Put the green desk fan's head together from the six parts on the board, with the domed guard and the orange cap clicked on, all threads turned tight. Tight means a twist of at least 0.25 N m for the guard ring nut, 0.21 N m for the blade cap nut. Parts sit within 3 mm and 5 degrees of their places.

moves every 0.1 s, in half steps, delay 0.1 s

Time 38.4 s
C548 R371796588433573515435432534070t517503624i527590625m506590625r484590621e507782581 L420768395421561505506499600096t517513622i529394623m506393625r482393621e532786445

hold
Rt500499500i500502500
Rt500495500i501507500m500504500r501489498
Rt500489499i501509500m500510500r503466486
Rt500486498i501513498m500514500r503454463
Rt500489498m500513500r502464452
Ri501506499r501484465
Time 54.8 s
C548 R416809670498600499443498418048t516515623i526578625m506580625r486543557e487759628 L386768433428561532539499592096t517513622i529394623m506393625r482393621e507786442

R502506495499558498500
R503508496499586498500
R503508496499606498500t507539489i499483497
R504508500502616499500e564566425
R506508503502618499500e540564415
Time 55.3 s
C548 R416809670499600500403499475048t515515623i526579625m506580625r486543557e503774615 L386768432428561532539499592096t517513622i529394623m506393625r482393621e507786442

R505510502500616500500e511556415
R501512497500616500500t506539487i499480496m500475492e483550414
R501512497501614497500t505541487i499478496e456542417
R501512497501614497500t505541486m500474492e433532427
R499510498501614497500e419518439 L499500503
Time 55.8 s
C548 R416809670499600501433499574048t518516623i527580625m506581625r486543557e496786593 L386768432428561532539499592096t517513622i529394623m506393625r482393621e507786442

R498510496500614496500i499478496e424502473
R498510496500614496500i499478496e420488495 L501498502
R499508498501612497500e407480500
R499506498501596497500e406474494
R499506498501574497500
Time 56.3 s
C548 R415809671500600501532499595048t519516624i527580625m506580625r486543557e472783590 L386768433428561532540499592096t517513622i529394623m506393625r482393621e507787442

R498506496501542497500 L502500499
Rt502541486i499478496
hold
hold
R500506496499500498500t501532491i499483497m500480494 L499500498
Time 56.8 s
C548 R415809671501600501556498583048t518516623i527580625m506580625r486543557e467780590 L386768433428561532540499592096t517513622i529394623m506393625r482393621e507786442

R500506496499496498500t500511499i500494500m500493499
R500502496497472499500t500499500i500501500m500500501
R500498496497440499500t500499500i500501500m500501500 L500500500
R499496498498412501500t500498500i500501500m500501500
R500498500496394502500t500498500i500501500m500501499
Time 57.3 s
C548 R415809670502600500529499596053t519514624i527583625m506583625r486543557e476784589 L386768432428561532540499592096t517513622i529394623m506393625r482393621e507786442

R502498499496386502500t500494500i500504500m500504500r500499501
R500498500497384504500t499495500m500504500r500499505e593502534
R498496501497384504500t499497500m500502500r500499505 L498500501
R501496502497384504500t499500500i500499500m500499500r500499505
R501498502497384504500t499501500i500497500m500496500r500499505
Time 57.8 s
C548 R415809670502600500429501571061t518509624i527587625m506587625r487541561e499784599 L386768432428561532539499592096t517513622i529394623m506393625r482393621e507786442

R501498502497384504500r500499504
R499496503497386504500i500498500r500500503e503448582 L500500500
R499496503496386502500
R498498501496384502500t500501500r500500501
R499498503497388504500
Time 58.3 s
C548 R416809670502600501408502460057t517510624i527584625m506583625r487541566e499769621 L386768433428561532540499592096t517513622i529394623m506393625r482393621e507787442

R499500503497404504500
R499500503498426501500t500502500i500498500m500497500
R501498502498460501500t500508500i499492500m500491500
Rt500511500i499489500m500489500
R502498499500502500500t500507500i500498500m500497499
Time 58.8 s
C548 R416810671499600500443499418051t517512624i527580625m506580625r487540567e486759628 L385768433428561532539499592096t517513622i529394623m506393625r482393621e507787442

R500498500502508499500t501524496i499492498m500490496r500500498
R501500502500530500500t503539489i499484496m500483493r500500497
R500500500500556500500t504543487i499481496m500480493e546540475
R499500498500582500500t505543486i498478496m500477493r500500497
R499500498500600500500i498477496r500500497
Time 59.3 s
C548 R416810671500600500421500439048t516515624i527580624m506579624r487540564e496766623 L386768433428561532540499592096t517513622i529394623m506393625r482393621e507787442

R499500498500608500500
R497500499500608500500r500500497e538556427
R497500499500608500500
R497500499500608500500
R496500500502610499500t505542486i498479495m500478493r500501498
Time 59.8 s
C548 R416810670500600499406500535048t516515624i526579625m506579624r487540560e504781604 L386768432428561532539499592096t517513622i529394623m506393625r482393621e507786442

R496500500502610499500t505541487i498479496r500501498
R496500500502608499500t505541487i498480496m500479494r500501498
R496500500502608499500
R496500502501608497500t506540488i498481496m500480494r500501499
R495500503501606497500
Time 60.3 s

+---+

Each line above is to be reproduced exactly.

Put the green desk fan's head together from the six parts on the board, with the domed guard and the orange cap clicked on, all threads turned tight. Tight means a twist of at least 0.25 N m for the guard ring nut, 0.21 N m for the blade cap nut. Parts sit within 3 mm and 5 degrees of their places.

moves every 0.1 s, in half steps, delay 0.1 s

Time 38.4 s
C548 R371796588433573515435432534070t517503624i527590625m506590625r484590621e507782581 L420768395421561505506499600096t517513622i529394623m506393625r482393621e532786445

hold
Rt500499500i500502500
Rt500495500i501507500m500504500r501489498
Rt500489499i501509500m500510500r503466486
Rt500486498i501513498m500514500r503454463
Rt500489498m500513500r502464452
Ri501506499r501484465
Time 54.8 s
C548 R416809670498600499443498418048t516515623i526578625m506580625r486543557e487759628 L386768433428561532539499592096t517513622i529394623m506393625r482393621e507786442

R502506495499558498500
R503508496499586498500
R503508496499606498500t507539489i499483497
R504508500502616499500e564566425
R506508503502618499500e540564415
Time 55.3 s
C548 R416809670499600500403499475048t515515623i526579625m506580625r486543557e503774615 L386768432428561532539499592096t517513622i529394623m506393625r482393621e507786442

R505510502500616500500e511556415
R501512497500616500500t506539487i499480496m500475492e483550414
R501512497501614497500t505541487i499478496e456542417
R501512497501614497500t505541486m500474492e433532427
R499510498501614497500e419518439 L499500503
Time 55.8 s
C548 R416809670499600501433499574048t518516623i527580625m506581625r486543557e496786593 L386768432428561532539499592096t517513622i529394623m506393625r482393621e507786442

R498510496500614496500i499478496e424502473
R498510496500614496500i499478496e420488495 L501498502
R499508498501612497500e407480500
R499506498501596497500e406474494
R499506498501574497500
Time 56.3 s
C548 R415809671500600501532499595048t519516624i527580625m506580625r486543557e472783590 L386768433428561532540499592096t517513622i529394623m506393625r482393621e507787442

R498506496501542497500 L502500499
Rt502541486i499478496
hold
hold
R500506496499500498500t501532491i499483497m500480494 L499500498
Time 56.8 s
C548 R415809671501600501556498583048t518516623i527580625m506580625r486543557e467780590 L386768433428561532540499592096t517513622i529394623m506393625r482393621e507786442

R500506496499496498500t500511499i500494500m500493499
R500502496497472499500t500499500i500501500m500500501
R500498496497440499500t500499500i500501500m500501500 L500500500
R499496498498412501500t500498500i500501500m500501500
R500498500496394502500t500498500i500501500m500501499
Time 57.3 s
C548 R415809670502600500529499596053t519514624i527583625m506583625r486543557e476784589 L386768432428561532540499592096t517513622i529394623m506393625r482393621e507786442

R502498499496386502500t500494500i500504500m500504500r500499501
R500498500497384504500t499495500m500504500r500499505e593502534
R498496501497384504500t499497500m500502500r500499505 L498500501
R501496502497384504500t499500500i500499500m500499500r500499505
R501498502497384504500t499501500i500497500m500496500r500499505
Time 57.8 s
C548 R415809670502600500429501571061t518509624i527587625m506587625r487541561e499784599 L386768432428561532539499592096t517513622i529394623m506393625r482393621e507786442

R501498502497384504500r500499504
R499496503497386504500i500498500r500500503e503448582 L500500500
R499496503496386502500
R498498501496384502500t500501500r500500501
R499498503497388504500
Time 58.3 s
C548 R416809670502600501408502460057t517510624i527584625m506583625r487541566e499769621 L386768433428561532540499592096t517513622i529394623m506393625r482393621e507787442

R499500503497404504500
R499500503498426501500t500502500i500498500m500497500
R501498502498460501500t500508500i499492500m500491500
Rt500511500i499489500m500489500
R502498499500502500500t500507500i500498500m500497499
Time 58.8 s
C548 R416810671499600500443499418051t517512624i527580625m506580625r487540567e486759628 L385768433428561532539499592096t517513622i529394623m506393625r482393621e507787442

R500498500502508499500t501524496i499492498m500490496r500500498
R501500502500530500500t503539489i499484496m500483493r500500497
R500500500500556500500t504543487i499481496m500480493e546540475
R499500498500582500500t505543486i498478496m500477493r500500497
R499500498500600500500i498477496r500500497
Time 59.3 s
C548 R416810671500600500421500439048t516515624i527580624m506579624r487540564e496766623 L386768433428561532540499592096t517513622i529394623m506393625r482393621e507787442

R499500498500608500500
R497500499500608500500r500500497e538556427
R497500499500608500500
R497500499500608500500
R496500500502610499500t505542486i498479495m500478493r500501498
Time 59.8 s
C548 R416810670500600499406500535048t516515624i526579625m506579624r487540560e504781604 L386768432428561532539499592096t517513622i529394623m506393625r482393621e507786442

R496500500502610499500t505541487i498479496r500501498
R496500500502608499500t505541487i498480496m500479494r500501498
R496500500502608499500
R496500502501608497500t506540488i498481496m500480494r500501499
R495500503501606497500
Time 60.3 s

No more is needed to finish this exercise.